# Parallel Summation in Java

Summation is the common operation of adding a sequence of numbers together, resulting in their total. The trivial implementation is to iterate over the full collection of numbers, keeping a running total as you progress. For small sequences, a single threaded implementation will suffice, however, when the size increases use of other available CPU cores helps provide necessary speed optimisations. As addition is an associative operation it makes no difference to the end result in which order we process the collection, this behavior works well for are implementation design. Below is an example implementation which splits the summation of a sequence of numbers into (close to) equal collections, each being processed in parallel within their own thread.

```
public class Summation extends Thread {
private int[] arr;
private int low, high, partial;
public Summation(int[] arr, int low, int high)
{
this.arr = arr;
this.low = low;
this.high = Math.min(high, arr.length);
}
public int getPartialSum()
{
return partial;
}
public void run()
{
partial = sum(arr, low, high);
}
public static int sum(int[] arr)
{
return sum(arr, 0, arr.length);
}
public static int sum(int[] arr, int low, int high)
{
int total = 0;
for (int i = low; i < high; i++) {
total += arr[i];
}
return total;
}
public static int parallelSum(int[] arr)
{
return parallelSum(arr, Runtime.getRuntime().availableProcessors());
}
public static int parallelSum(int[] arr, int threads)
{
int size = (int) Math.ceil(arr.length * 1.0 / threads);
Summation[] sums = new Summation[threads];
for (int i = 0; i < threads; i++) {
sums[i] = new Summation(arr, i * size, (i + 1) * size);
sums[i].start();
}
try {
for (Summation sum : sums) {
sum.join();
}
} catch (InterruptedException e) { }
int total = 0;
for (Summation sum : sums) {
total += sum.getPartialSum();
}
return total;
}
}
```

Looking at the implementation above you will notice that I have taken advantage of static functionality to combine both the sum and thread instances required to complete the task. Calling ‘parallelSum’ with a single argument (being the specified array), the system is queried on how many available processing cores are present. We then create ‘Summation’ instances that are supplied with the low and high range of indexes within the subject array they are required to process. These are then started and subsequently joined into the main thread for the final round of partial sum addition to complete the process.
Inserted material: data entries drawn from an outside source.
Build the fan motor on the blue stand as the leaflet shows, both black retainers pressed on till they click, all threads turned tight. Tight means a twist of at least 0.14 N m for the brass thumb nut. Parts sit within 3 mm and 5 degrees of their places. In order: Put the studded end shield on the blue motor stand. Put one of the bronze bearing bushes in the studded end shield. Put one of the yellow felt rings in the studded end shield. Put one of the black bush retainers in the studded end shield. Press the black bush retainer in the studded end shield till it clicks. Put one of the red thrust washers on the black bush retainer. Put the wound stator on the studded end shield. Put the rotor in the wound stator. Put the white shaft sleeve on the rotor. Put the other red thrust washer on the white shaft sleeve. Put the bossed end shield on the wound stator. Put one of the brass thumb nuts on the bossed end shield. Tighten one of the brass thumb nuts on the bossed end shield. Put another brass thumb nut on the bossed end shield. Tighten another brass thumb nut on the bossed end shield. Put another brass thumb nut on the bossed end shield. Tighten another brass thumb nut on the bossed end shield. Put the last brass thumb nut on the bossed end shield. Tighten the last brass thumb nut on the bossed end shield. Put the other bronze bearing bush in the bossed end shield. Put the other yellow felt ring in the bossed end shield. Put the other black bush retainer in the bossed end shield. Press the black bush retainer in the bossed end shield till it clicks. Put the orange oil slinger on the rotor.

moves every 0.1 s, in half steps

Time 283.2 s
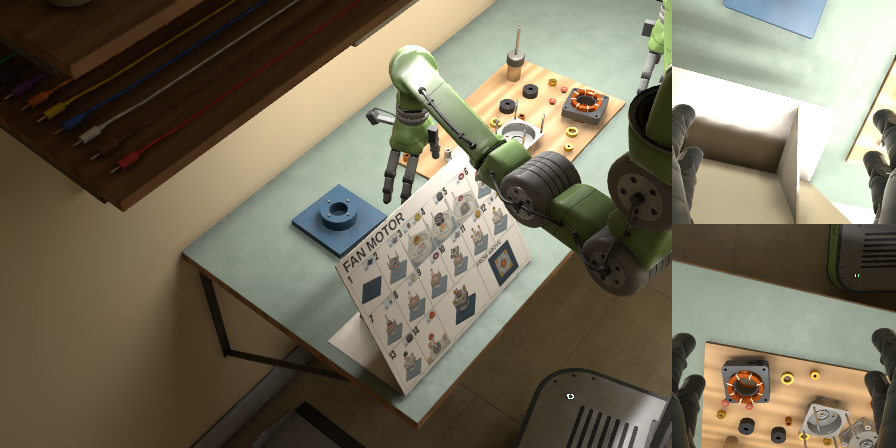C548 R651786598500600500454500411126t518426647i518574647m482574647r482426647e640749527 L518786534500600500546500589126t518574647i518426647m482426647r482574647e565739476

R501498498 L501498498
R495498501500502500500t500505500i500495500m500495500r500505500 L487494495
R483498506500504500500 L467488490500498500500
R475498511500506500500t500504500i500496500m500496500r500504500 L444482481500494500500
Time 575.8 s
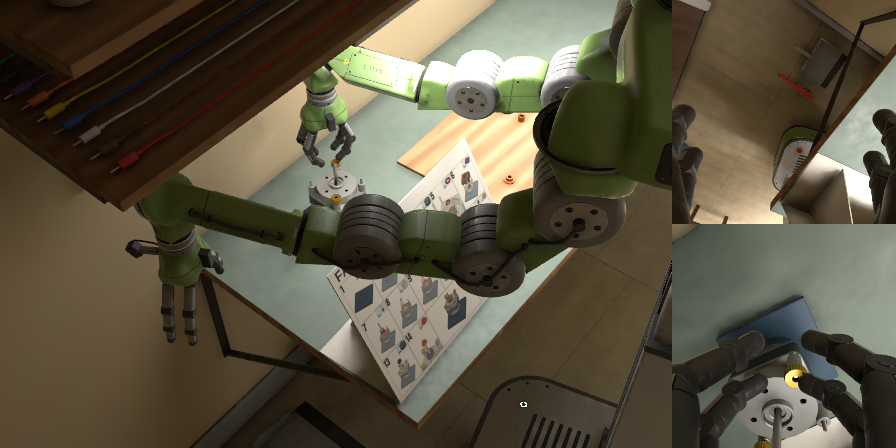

So as to see the benefits of parallelising such an operation, an example benchmark has been provided below. The implementation is provided in this case with 100,000,000 random integers between 1 and 100, and timed on its performance to run as both a single and parallel operation.

```
import java.util.Random;
public static void main(String[] args)
{
Random rand = new Random();
int[] arr = new int[100000000];
for (int i = 0; i < arr.length; i++) {
arr[i] = rand.nextInt(101) + 1; // 1..100
}
long start = System.currentTimeMillis();
Summation.sum(arr);
System.out.println("Single: " + (System.currentTimeMillis() - start)); // Single: 44
start = System.currentTimeMillis();
Summation.parallelSum(arr);
System.out.println("Parallel: " + (System.currentTimeMillis() - start)); // Parallel: 25
}
```

Looking at the results above, you will see that using the parallelised approach provides us with noticeable speed gains. An interesting observation I made when running the benchmark was that the speed increases after splitting the subject operation into 2 threads did not significantly alter the time taken.